Clinical symptoms vary in scope and intensity but commonly include
chronic cough, often with purulent sputum while hemoptysis may also
be present. Systemic symptoms include malaise, fatigue, and weight
loss in advanced disease.
[0049] Included within NTM-PD are treatment-refractory NTM-PD
patients, and, as indicated above, the most common NTM-PD is
MAC-PD. Hence, in an embodiment, when the term "disease associated
with NTM" is referred to herein, this refers to NTM-PD in general,
and in a further embodiment, it refers to NTM-PD in
treatment-refractory patients; in a further embodiment, it refers
to MAC-PD and in a yet further embodiment it refers to MAC-PD in
treatment-refractory patients. Treatment-refractory MAC-PD patients
are defined as patients who are sputum culture positive for MAC
after a minimum of 6 months of guideline-based therapy for MAC-PD
infection. Refractory patients treated with the current standard of
care have very poor clinical outcomes with approximately 10%
ultimately culture converting after twelve months of therapy even
with intensification of treatment and the use of aminoglycosides.
This patient population therefore also represents an area of unmet
medical need. In an embodiment, the disease associated with NTM
(e.g. NTM-PD, such as MAC-PD) is accompanied with an underlying
lung disease (such as cystic fibrosis, or another as mentioned
herein).
[0050] Due to its novel mode of action (inhibition of ATP synthase)
bedaquiline defines a new class of anti-TB compounds and currently,
no other drugs belonging to the same pharmacological class are
available, thus minimising the potential for cross-resistance. The
combinations of the invention described herein thus have an
advantage that bedaquiline is a component thereof.

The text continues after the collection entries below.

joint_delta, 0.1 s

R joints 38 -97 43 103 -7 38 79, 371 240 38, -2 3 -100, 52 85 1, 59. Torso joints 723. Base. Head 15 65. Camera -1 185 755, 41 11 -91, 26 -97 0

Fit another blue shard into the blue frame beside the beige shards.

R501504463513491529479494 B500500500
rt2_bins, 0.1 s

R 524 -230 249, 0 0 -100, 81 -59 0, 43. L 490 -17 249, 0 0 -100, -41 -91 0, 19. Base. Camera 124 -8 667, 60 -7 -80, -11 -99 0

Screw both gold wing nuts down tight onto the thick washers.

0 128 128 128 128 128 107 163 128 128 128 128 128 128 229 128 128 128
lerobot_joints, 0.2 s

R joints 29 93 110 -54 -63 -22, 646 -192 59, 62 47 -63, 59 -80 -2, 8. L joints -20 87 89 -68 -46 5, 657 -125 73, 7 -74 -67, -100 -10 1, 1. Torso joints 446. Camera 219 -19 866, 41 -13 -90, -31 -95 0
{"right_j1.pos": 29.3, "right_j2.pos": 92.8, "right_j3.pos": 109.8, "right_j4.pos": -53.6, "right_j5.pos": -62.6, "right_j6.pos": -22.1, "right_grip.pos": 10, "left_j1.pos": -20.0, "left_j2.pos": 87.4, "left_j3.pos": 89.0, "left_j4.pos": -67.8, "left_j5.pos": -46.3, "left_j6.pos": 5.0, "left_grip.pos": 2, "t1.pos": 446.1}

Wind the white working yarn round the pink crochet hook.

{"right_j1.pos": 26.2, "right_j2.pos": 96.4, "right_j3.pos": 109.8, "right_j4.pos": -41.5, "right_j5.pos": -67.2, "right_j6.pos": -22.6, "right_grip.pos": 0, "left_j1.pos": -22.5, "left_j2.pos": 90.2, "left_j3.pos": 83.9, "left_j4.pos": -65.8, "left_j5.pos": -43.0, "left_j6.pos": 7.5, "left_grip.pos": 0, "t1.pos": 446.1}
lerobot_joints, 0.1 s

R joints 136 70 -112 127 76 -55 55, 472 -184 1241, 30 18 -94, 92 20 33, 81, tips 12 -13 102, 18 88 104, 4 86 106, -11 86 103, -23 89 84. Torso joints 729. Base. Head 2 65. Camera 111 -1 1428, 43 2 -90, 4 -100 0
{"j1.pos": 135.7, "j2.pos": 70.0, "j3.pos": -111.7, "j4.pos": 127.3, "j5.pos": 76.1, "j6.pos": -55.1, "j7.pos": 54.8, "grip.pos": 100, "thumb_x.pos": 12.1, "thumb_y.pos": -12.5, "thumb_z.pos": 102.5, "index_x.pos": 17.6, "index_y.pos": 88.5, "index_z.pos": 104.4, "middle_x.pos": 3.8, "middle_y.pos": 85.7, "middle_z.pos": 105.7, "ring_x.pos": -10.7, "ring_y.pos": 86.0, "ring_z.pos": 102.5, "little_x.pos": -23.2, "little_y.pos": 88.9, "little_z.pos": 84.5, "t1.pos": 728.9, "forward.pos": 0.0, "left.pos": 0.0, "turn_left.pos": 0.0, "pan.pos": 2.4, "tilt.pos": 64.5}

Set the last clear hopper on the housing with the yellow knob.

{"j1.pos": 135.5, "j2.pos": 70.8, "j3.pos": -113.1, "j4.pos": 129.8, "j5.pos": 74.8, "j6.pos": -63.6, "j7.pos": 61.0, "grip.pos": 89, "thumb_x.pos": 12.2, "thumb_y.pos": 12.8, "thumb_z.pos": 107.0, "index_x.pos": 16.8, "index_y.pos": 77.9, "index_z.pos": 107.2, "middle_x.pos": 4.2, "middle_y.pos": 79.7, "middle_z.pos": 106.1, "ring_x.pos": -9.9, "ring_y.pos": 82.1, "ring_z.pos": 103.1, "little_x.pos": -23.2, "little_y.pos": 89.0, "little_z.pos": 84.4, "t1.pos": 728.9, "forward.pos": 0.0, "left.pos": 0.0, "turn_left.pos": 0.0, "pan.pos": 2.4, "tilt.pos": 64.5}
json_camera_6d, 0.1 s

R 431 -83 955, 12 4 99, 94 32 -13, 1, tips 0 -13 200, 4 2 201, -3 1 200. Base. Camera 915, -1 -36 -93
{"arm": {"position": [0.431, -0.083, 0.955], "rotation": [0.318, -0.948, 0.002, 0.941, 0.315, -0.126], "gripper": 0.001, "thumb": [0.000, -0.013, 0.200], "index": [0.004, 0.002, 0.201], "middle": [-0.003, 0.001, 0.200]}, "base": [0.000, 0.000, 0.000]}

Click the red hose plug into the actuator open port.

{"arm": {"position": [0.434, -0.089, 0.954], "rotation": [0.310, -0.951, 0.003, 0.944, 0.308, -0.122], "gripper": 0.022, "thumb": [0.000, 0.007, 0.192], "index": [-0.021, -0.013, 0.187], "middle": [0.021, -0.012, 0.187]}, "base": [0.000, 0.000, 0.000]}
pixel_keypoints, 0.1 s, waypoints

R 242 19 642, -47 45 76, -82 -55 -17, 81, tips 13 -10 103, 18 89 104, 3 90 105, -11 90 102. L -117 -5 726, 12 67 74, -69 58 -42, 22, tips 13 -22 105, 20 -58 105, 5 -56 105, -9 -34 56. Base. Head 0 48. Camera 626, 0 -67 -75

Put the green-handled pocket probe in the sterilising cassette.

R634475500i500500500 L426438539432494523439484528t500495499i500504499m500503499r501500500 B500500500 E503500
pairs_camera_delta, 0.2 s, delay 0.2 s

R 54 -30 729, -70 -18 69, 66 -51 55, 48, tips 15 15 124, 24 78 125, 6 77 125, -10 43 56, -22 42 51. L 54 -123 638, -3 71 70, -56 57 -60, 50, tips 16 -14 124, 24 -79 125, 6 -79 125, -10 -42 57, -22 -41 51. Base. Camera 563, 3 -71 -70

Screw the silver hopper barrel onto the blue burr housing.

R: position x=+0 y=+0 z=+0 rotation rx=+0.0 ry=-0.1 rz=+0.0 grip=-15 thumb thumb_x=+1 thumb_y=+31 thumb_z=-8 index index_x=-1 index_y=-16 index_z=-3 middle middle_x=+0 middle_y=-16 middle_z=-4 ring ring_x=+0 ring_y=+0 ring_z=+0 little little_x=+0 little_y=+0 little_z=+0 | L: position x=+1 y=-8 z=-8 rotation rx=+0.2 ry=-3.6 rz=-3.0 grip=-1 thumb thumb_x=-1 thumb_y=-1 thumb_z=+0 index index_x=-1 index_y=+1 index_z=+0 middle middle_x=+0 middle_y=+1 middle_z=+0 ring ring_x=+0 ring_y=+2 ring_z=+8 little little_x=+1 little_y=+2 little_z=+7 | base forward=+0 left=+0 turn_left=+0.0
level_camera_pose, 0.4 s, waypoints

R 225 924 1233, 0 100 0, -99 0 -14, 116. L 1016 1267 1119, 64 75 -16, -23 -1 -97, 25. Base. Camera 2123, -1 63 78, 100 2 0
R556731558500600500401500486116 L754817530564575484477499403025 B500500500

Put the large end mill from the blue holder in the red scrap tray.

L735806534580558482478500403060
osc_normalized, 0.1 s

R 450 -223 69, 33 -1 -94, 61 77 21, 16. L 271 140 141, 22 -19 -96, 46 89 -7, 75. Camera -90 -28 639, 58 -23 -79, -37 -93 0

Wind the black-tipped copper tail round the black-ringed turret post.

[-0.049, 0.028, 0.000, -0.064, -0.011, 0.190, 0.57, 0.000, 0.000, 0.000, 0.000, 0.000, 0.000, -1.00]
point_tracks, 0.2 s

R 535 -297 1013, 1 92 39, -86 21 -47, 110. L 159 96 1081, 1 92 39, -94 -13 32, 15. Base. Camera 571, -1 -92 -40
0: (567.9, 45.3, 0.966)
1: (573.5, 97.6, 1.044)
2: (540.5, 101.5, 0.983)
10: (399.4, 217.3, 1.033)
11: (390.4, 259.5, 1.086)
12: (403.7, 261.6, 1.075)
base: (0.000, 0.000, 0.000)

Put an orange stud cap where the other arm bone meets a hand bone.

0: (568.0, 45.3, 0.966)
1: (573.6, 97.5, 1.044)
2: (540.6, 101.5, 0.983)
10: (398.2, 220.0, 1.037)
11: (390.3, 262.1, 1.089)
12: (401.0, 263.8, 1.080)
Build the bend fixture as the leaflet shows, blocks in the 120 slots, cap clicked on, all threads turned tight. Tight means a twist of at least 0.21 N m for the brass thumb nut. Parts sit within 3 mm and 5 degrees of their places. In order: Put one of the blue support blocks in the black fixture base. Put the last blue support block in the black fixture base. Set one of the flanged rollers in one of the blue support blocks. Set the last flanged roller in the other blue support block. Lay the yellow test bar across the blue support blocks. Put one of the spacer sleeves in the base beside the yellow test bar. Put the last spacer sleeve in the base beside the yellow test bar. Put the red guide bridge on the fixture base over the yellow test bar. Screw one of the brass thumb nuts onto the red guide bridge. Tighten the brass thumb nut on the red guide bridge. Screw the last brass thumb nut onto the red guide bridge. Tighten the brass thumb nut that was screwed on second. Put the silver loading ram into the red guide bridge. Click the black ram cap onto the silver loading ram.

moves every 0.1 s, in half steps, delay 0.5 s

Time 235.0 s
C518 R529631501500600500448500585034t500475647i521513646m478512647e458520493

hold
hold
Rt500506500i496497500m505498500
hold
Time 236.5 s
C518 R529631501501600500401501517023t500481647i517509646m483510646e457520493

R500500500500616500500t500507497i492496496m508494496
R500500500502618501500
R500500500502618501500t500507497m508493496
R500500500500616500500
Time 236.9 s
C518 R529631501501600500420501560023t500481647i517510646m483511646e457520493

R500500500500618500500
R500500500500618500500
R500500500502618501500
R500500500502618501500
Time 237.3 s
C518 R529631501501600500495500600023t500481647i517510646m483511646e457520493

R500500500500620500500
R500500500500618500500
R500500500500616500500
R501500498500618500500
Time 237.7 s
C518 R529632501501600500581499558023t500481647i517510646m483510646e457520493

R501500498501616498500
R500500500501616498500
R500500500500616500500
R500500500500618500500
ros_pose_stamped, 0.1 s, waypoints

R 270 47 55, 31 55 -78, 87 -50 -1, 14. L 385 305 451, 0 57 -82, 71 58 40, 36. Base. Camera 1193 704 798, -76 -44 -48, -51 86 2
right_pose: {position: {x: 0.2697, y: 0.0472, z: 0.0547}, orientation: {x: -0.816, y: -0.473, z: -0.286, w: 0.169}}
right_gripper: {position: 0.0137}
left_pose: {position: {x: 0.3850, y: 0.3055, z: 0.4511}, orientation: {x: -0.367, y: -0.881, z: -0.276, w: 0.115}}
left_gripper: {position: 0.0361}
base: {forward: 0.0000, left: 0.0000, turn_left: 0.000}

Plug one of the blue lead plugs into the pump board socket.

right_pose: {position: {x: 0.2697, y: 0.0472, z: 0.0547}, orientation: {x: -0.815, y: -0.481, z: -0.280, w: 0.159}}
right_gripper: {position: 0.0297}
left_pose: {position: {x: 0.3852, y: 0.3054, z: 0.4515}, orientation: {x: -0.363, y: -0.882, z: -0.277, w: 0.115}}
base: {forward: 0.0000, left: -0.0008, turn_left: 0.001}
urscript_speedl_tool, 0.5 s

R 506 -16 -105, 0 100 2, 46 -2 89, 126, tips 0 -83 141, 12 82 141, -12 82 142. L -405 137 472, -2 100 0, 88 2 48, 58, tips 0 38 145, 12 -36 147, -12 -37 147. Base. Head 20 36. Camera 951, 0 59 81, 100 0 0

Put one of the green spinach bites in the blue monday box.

[0051] As used herein, "effective amount" refers to the amount of
each of the components of the combinations of the invention, or any
pharmaceutically acceptable salts thereof, that elicits the
biological or medicinal response in a tissue system (e.g., blood,
plasma, biopsy) or warm-blooded animal (e.g., human), that is being
sought by a health care provider, which includes alleviation of the
symptoms of the disease being treated.
[0052] Patients treated according to the methods of the disclosure
can be "first-line" patients. As used herein, this refers to the
patient not having previously received treatment with any
drug--investigational or approved--for the disease to be treated
(associated with NTM). In a further embodiment, the patients to be
treated are not first-line patients, but patients that have already
received treatment, for instance patients that have been diagnosed
with the disease, still testing positive after 6 months of other
guideline therapy (i.e. tested positive in sputum culture for MAC
after a minimum of 6 months of guideline-based therapy). Hence, in
an embodiment, the patients are treatment-refractory patients or
salvage patients. In a further embodiment, the isolates of the NTM
are not macrolide-resistant. However, in a further embodiment, when
the isolates of the NTM are macrolide-resistant, this may result in
a combination of bedaquiline and ethambutol (without a macrolide),
in which case the combination of actives may only consist of those
two drugs (although optionally in this embodiment a further,
different antibacterial may be added, which is not a
macrolide).
[0053] To date, the surrogate markers predictive of clinical
treatment response have not been defined. The current primary
endpoint for "treatment" is sputum culture conversion, defined as 3
consecutive negative monthly sputum cultures by the 6 months
timepoint after start of treatment. The primary efficacy outcome
time point is selected at 6 months because the majority of the
microbiological response occurred during this time-period in a
recently completed trial ALIS, for instance as described in
American Journal of Respiratory and Critical Care Medicine Volume
195 Number 6, Mar. 15, 2017 "Randomized Trial of Liposomal Amikacin
for Inhalation in Nontuberculous Mycobacterial Lung Disease" by
Griffith et al, and in a AJRCCM article published 14 Sep. 2018
"Amikacin Liposome Inhalation Suspension for Treatment-Refractory
Lung Disease Caused by Mycobacterium avium Complex (CONVERT): A
Prospective, Open-Label, Randomized Study" by Griffith et al.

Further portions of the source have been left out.